Messire Benvenuto (JCL, 2001) avait révélé le talent de François Guérin comme recréateur de l’histoire et de la sociologie. En racontant et en romançant la biographie du sculpteur Cellini, il était parvenu non seulement à le rendre vivant, mais à nous faire comprendre son époque et les défis dont elle était lourde. Cellini, inventif et fantasque, entrait de plain-pied dans notre imaginaire.
Prodige noir tente la même aventure avec un égal succès. Certes, l’époque et le décor diffèrent, les États-Unis plutôt que Florence, le balbutiant vingtième siècle et son racisme plutôt que les affrontements entre mécènes cosmopolites. Mais la performance de l’auteur suscite la même admiration.

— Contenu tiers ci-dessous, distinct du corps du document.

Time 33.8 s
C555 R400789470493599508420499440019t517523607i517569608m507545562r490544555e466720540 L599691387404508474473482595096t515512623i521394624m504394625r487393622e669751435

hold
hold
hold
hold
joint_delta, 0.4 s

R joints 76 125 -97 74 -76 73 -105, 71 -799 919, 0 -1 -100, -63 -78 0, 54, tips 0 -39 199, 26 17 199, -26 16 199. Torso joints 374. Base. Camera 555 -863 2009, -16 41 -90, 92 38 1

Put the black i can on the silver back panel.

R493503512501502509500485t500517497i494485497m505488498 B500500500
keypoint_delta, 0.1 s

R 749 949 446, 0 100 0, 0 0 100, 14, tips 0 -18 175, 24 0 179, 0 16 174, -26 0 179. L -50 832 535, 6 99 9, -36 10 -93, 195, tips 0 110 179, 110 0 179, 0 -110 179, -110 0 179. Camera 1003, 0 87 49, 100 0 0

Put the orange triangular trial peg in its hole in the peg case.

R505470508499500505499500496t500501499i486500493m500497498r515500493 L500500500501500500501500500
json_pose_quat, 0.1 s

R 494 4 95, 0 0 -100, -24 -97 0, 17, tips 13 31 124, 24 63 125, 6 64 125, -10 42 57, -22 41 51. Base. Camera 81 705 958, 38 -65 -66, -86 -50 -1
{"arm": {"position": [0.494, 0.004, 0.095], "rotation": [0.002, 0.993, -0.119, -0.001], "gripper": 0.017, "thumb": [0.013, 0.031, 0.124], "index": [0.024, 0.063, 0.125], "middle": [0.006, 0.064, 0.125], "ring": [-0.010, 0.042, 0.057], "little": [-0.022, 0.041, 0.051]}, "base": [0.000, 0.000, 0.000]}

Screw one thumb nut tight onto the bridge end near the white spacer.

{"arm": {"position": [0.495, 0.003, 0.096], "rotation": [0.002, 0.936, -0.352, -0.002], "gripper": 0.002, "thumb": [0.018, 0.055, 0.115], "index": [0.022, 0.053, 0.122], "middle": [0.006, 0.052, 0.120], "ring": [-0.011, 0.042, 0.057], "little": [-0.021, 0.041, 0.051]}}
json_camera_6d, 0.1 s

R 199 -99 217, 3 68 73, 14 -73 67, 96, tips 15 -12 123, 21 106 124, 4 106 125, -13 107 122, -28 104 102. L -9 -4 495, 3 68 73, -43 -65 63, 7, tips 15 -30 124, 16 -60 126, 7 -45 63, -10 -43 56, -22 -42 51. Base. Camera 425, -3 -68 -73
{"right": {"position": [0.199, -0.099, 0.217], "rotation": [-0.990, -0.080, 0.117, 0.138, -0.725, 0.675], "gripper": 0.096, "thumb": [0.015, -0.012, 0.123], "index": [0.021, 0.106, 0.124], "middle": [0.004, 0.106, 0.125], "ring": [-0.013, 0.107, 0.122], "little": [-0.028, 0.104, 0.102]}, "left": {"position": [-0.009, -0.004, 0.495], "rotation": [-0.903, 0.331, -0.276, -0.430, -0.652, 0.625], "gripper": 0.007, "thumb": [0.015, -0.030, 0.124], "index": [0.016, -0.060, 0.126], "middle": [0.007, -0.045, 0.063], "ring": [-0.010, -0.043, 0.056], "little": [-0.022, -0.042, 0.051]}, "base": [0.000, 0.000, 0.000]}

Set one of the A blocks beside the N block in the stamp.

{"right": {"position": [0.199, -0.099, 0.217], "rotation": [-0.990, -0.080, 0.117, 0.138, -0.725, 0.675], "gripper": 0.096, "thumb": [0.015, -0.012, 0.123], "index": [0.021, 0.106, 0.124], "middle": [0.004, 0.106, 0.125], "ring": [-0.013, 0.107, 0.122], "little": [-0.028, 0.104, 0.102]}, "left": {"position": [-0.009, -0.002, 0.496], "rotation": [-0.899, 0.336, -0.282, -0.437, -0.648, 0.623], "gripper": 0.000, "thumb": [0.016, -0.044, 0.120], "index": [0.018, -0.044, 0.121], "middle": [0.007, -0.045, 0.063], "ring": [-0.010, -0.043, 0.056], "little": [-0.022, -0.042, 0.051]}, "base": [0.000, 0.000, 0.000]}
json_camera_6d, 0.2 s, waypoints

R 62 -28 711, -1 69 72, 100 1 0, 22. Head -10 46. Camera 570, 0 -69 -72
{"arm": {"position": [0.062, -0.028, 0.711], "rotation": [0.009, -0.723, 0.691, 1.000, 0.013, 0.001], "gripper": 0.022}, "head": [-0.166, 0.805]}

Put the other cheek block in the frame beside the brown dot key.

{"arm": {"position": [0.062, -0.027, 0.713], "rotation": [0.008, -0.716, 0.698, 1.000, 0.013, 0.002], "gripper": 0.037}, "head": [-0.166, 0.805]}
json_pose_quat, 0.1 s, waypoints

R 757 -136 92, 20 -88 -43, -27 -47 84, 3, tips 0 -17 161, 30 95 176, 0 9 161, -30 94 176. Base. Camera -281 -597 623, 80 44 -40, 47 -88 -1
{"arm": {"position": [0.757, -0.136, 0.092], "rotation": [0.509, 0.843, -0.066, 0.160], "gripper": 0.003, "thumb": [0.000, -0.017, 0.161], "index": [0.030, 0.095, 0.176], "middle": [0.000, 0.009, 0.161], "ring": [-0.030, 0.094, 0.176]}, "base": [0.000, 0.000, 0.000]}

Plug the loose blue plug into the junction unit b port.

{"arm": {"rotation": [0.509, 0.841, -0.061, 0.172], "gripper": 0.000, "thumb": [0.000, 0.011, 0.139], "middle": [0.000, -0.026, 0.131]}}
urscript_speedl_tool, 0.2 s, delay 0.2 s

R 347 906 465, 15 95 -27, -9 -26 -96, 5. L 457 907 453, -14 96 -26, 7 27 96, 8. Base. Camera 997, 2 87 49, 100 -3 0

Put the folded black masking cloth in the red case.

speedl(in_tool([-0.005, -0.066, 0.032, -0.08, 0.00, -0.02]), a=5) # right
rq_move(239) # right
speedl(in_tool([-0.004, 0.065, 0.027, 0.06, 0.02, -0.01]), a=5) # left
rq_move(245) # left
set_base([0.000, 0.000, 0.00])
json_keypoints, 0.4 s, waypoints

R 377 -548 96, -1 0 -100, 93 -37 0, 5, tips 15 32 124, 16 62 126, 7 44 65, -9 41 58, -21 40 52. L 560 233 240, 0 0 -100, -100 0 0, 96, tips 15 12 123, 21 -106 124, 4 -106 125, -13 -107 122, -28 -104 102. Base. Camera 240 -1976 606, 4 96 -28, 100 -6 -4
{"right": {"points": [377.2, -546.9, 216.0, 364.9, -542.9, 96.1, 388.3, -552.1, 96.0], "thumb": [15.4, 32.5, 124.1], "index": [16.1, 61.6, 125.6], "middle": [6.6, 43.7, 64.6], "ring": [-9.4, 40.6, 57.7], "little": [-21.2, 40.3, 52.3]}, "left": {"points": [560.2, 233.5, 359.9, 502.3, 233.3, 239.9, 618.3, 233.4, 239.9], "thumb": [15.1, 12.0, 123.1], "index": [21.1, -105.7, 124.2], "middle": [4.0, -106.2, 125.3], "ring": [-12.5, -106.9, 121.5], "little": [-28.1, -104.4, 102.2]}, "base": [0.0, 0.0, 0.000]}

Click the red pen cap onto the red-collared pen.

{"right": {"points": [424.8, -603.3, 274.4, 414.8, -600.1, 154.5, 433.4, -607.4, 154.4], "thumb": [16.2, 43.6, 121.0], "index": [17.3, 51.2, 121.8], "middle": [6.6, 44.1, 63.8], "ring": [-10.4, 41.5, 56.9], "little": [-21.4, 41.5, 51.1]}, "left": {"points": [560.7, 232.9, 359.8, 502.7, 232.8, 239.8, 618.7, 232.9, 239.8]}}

Voilà un jeune Noir dont le fabuleux talent de pianiste s’épanouit grâce à la reconnaissance d’une famille blanche. Adopté par une femme éprise de musique, l’enfant donne très tôt les preuves d’un don rarissime. Mais comment pourrait-il l’exprimer dans un monde qui présume l’infériorité culturelle des Noirs ? Le hasard permettra quand même à l’enfant d’attirer sur lui l’attention d’un maître du piano et de bénéficier à Paris d’un apprentissage privilégié. Ce sont là des années de détente et de formation qui, peut-être, permettront enfin au jeune prodige une carrière conforme à son mérite. François Guérin ne lésine d’ailleurs pas sur les moyens : son héros, en effet, fréquente Debussy, Cocteau, Satie, Stravinsky ! Comment, sous leurs éloges, ne consoliderait-il pas sa confiance en lui-même ? Mais c’est soudain la guerre. 1914 renvoie le jeune homme à sa terre d’Amérique, une Amérique encore sous l’emprise de ses exclusions. Gershwin a beau s’interposer, l’ostracisme persiste.
Guérin ne sous-estime pas son lecteur. Il n’éprouve pas le besoin de préciser lourdement ce que l’empathie peut et doit faire comprendre. Qu’on ne s’attende donc pas à ce que la conclusion baigne dans une clarté parfaite.